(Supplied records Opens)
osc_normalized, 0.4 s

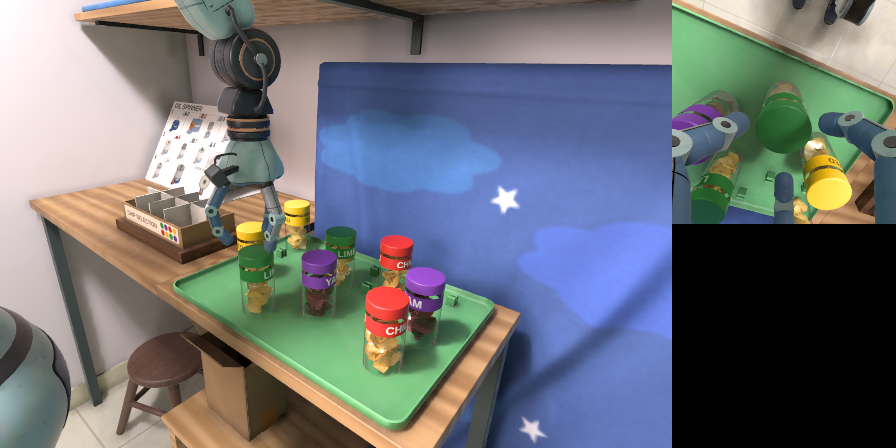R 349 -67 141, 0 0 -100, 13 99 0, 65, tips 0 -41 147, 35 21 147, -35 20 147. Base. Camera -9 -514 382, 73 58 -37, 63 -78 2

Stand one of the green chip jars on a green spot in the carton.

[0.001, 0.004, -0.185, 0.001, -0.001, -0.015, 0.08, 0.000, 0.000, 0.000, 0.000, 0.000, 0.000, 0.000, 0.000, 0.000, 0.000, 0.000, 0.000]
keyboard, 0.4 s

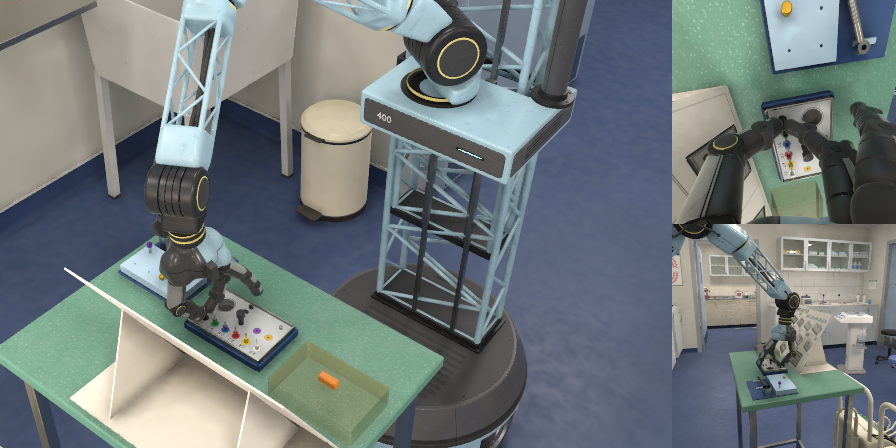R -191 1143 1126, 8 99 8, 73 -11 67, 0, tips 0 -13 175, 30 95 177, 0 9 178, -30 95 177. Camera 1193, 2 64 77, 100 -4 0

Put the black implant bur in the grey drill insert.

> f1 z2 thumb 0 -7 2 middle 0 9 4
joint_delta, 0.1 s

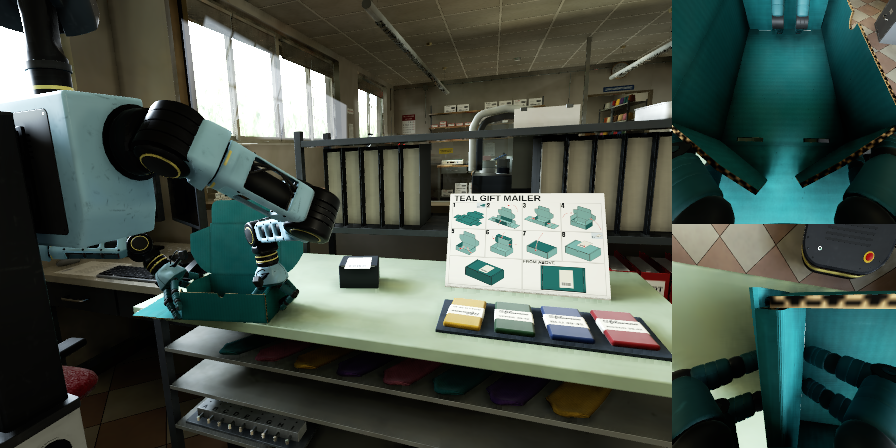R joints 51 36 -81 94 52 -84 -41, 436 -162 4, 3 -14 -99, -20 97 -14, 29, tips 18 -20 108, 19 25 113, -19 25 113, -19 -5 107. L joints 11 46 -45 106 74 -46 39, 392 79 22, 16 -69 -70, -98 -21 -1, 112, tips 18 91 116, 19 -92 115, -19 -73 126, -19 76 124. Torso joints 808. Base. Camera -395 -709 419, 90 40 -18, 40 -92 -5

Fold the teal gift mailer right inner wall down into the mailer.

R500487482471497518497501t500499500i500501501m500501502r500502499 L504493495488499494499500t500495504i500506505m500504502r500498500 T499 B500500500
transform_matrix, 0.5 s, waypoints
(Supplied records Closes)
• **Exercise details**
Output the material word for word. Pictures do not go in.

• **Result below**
osc_normalized, 0.4 s

R 349 -67 141, 0 0 -100, 13 99 0, 65, tips 0 -41 147, 35 21 147, -35 20 147. Base. Camera -9 -514 382, 73 58 -37, 63 -78 2

Stand one of the green chip jars on a green spot in the carton.

[0.001, 0.004, -0.185, 0.001, -0.001, -0.015, 0.08, 0.000, 0.000, 0.000, 0.000, 0.000, 0.000, 0.000, 0.000, 0.000, 0.000, 0.000, 0.000]
keyboard, 0.4 s

R -191 1143 1126, 8 99 8, 73 -11 67, 0, tips 0 -13 175, 30 95 177, 0 9 178, -30 95 177. Camera 1193, 2 64 77, 100 -4 0

Put the black implant bur in the grey drill insert.

> f1 z2 thumb 0 -7 2 middle 0 9 4
joint_delta, 0.1 s

R joints 51 36 -81 94 52 -84 -41, 436 -162 4, 3 -14 -99, -20 97 -14, 29, tips 18 -20 108, 19 25 113, -19 25 113, -19 -5 107. L joints 11 46 -45 106 74 -46 39, 392 79 22, 16 -69 -70, -98 -21 -1, 112, tips 18 91 116, 19 -92 115, -19 -73 126, -19 76 124. Torso joints 808. Base. Camera -395 -709 419, 90 40 -18, 40 -92 -5

Fold the teal gift mailer right inner wall down into the mailer.

R500487482471497518497501t500499500i500501501m500501502r500502499 L504493495488499494499500t500495504i500506505m500504502r500498500 T499 B500500500
transform_matrix, 0.5 s, waypoints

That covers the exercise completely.